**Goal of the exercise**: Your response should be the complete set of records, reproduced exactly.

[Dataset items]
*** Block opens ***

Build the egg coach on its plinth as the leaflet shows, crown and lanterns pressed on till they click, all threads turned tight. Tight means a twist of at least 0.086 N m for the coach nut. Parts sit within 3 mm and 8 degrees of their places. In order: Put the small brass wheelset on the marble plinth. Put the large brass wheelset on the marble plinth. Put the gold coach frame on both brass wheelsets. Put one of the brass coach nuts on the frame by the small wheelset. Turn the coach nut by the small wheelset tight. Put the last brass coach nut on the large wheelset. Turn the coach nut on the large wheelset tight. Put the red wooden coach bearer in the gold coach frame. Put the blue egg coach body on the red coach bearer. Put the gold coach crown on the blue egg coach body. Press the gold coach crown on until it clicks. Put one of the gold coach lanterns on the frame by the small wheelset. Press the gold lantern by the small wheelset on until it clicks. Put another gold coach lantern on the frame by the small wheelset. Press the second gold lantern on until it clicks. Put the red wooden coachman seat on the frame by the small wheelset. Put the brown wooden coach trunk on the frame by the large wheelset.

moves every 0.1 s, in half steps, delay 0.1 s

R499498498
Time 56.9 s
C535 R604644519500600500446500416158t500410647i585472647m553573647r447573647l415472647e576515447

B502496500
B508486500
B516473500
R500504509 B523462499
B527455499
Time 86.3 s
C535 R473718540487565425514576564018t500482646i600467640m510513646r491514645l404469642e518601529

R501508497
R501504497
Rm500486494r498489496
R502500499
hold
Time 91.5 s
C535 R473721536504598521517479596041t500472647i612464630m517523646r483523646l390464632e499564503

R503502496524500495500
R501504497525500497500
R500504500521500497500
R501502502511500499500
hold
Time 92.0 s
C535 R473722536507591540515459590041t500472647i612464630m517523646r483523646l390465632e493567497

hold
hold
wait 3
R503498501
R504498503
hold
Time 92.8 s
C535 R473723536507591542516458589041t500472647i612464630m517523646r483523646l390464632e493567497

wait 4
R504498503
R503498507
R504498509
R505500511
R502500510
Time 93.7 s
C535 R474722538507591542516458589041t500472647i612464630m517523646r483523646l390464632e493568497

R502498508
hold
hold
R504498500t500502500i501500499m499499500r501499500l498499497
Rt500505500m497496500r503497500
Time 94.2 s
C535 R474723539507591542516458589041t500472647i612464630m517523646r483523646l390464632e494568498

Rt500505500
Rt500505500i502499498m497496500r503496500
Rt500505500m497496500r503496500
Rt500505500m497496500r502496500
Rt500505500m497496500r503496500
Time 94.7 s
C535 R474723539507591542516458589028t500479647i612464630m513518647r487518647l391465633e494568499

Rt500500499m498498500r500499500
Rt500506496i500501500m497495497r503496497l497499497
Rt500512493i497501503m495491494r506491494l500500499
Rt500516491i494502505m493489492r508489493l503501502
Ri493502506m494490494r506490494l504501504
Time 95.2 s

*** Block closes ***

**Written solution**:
Build the egg coach on its plinth as the leaflet shows, crown and lanterns pressed on till they click, all threads turned tight. Tight means a twist of at least 0.086 N m for the coach nut. Parts sit within 3 mm and 8 degrees of their places. In order: Put the small brass wheelset on the marble plinth. Put the large brass wheelset on the marble plinth. Put the gold coach frame on both brass wheelsets. Put one of the brass coach nuts on the frame by the small wheelset. Turn the coach nut by the small wheelset tight. Put the last brass coach nut on the large wheelset. Turn the coach nut on the large wheelset tight. Put the red wooden coach bearer in the gold coach frame. Put the blue egg coach body on the red coach bearer. Put the gold coach crown on the blue egg coach body. Press the gold coach crown on until it clicks. Put one of the gold coach lanterns on the frame by the small wheelset. Press the gold lantern by the small wheelset on until it clicks. Put another gold coach lantern on the frame by the small wheelset. Press the second gold lantern on until it clicks. Put the red wooden coachman seat on the frame by the small wheelset. Put the brown wooden coach trunk on the frame by the large wheelset.

moves every 0.1 s, in half steps, delay 0.1 s

R499498498
Time 56.9 s
C535 R604644519500600500446500416158t500410647i585472647m553573647r447573647l415472647e576515447

B502496500
B508486500
B516473500
R500504509 B523462499
B527455499
Time 86.3 s
C535 R473718540487565425514576564018t500482646i600467640m510513646r491514645l404469642e518601529

R501508497
R501504497
Rm500486494r498489496
R502500499
hold
Time 91.5 s
C535 R473721536504598521517479596041t500472647i612464630m517523646r483523646l390464632e499564503

R503502496524500495500
R501504497525500497500
R500504500521500497500
R501502502511500499500
hold
Time 92.0 s
C535 R473722536507591540515459590041t500472647i612464630m517523646r483523646l390465632e493567497

hold
hold
wait 3
R503498501
R504498503
hold
Time 92.8 s
C535 R473723536507591542516458589041t500472647i612464630m517523646r483523646l390464632e493567497

wait 4
R504498503
R503498507
R504498509
R505500511
R502500510
Time 93.7 s
C535 R474722538507591542516458589041t500472647i612464630m517523646r483523646l390464632e493568497

R502498508
hold
hold
R504498500t500502500i501500499m499499500r501499500l498499497
Rt500505500m497496500r503497500
Time 94.2 s
C535 R474723539507591542516458589041t500472647i612464630m517523646r483523646l390464632e494568498

Rt500505500
Rt500505500i502499498m497496500r503496500
Rt500505500m497496500r503496500
Rt500505500m497496500r502496500
Rt500505500m497496500r503496500
Time 94.7 s
C535 R474723539507591542516458589028t500479647i612464630m513518647r487518647l391465633e494568499

Rt500500499m498498500r500499500
Rt500506496i500501500m497495497r503496497l497499497
Rt500512493i497501503m495491494r506491494l500500499
Rt500516491i494502505m493489492r508489493l503501502
Ri493502506m494490494r506490494l504501504
Time 95.2 s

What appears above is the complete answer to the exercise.